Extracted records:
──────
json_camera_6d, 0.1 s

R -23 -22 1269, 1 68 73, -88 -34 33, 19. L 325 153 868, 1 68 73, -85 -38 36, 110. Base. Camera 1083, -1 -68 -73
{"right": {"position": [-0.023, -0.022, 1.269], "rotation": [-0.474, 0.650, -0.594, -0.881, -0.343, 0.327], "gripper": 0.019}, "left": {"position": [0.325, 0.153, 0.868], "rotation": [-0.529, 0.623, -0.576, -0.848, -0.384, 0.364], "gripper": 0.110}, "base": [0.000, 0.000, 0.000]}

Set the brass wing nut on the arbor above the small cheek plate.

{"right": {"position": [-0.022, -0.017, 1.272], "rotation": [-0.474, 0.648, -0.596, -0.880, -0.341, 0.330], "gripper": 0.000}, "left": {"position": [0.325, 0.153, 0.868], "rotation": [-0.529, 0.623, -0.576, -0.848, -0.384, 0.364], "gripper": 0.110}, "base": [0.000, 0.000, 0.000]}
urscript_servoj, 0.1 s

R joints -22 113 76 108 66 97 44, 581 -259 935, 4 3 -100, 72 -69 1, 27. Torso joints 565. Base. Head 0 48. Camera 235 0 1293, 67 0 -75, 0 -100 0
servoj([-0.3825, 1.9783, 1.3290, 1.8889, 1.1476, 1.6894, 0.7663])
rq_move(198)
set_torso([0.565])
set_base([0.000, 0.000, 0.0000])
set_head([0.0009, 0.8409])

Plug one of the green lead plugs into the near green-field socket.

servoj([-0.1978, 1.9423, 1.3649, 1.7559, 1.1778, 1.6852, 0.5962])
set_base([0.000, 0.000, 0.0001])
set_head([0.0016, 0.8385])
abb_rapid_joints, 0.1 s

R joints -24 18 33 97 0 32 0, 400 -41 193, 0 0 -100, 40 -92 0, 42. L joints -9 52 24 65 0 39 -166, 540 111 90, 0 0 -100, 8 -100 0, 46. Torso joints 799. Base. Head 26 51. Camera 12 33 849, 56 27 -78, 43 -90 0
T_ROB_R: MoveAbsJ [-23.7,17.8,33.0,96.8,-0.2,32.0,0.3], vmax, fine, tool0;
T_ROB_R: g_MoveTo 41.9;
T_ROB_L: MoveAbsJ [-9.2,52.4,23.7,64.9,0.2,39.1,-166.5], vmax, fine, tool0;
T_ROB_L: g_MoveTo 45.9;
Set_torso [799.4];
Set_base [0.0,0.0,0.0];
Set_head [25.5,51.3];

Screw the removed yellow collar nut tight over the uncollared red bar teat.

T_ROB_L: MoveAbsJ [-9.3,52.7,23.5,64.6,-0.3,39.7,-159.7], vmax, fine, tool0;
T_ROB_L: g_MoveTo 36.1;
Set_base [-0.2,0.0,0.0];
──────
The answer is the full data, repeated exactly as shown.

json_camera_6d, 0.1 s

R -23 -22 1269, 1 68 73, -88 -34 33, 19. L 325 153 868, 1 68 73, -85 -38 36, 110. Base. Camera 1083, -1 -68 -73
{"right": {"position": [-0.023, -0.022, 1.269], "rotation": [-0.474, 0.650, -0.594, -0.881, -0.343, 0.327], "gripper": 0.019}, "left": {"position": [0.325, 0.153, 0.868], "rotation": [-0.529, 0.623, -0.576, -0.848, -0.384, 0.364], "gripper": 0.110}, "base": [0.000, 0.000, 0.000]}

Set the brass wing nut on the arbor above the small cheek plate.

{"right": {"position": [-0.022, -0.017, 1.272], "rotation": [-0.474, 0.648, -0.596, -0.880, -0.341, 0.330], "gripper": 0.000}, "left": {"position": [0.325, 0.153, 0.868], "rotation": [-0.529, 0.623, -0.576, -0.848, -0.384, 0.364], "gripper": 0.110}, "base": [0.000, 0.000, 0.000]}
urscript_servoj, 0.1 s

R joints -22 113 76 108 66 97 44, 581 -259 935, 4 3 -100, 72 -69 1, 27. Torso joints 565. Base. Head 0 48. Camera 235 0 1293, 67 0 -75, 0 -100 0
servoj([-0.3825, 1.9783, 1.3290, 1.8889, 1.1476, 1.6894, 0.7663])
rq_move(198)
set_torso([0.565])
set_base([0.000, 0.000, 0.0000])
set_head([0.0009, 0.8409])

Plug one of the green lead plugs into the near green-field socket.

servoj([-0.1978, 1.9423, 1.3649, 1.7559, 1.1778, 1.6852, 0.5962])
set_base([0.000, 0.000, 0.0001])
set_head([0.0016, 0.8385])
abb_rapid_joints, 0.1 s

R joints -24 18 33 97 0 32 0, 400 -41 193, 0 0 -100, 40 -92 0, 42. L joints -9 52 24 65 0 39 -166, 540 111 90, 0 0 -100, 8 -100 0, 46. Torso joints 799. Base. Head 26 51. Camera 12 33 849, 56 27 -78, 43 -90 0
T_ROB_R: MoveAbsJ [-23.7,17.8,33.0,96.8,-0.2,32.0,0.3], vmax, fine, tool0;
T_ROB_R: g_MoveTo 41.9;
T_ROB_L: MoveAbsJ [-9.2,52.4,23.7,64.9,0.2,39.1,-166.5], vmax, fine, tool0;
T_ROB_L: g_MoveTo 45.9;
Set_torso [799.4];
Set_base [0.0,0.0,0.0];
Set_head [25.5,51.3];

Screw the removed yellow collar nut tight over the uncollared red bar teat.

T_ROB_L: MoveAbsJ [-9.3,52.7,23.5,64.6,-0.3,39.7,-159.7], vmax, fine, tool0;
T_ROB_L: g_MoveTo 36.1;
Set_base [-0.2,0.0,0.0];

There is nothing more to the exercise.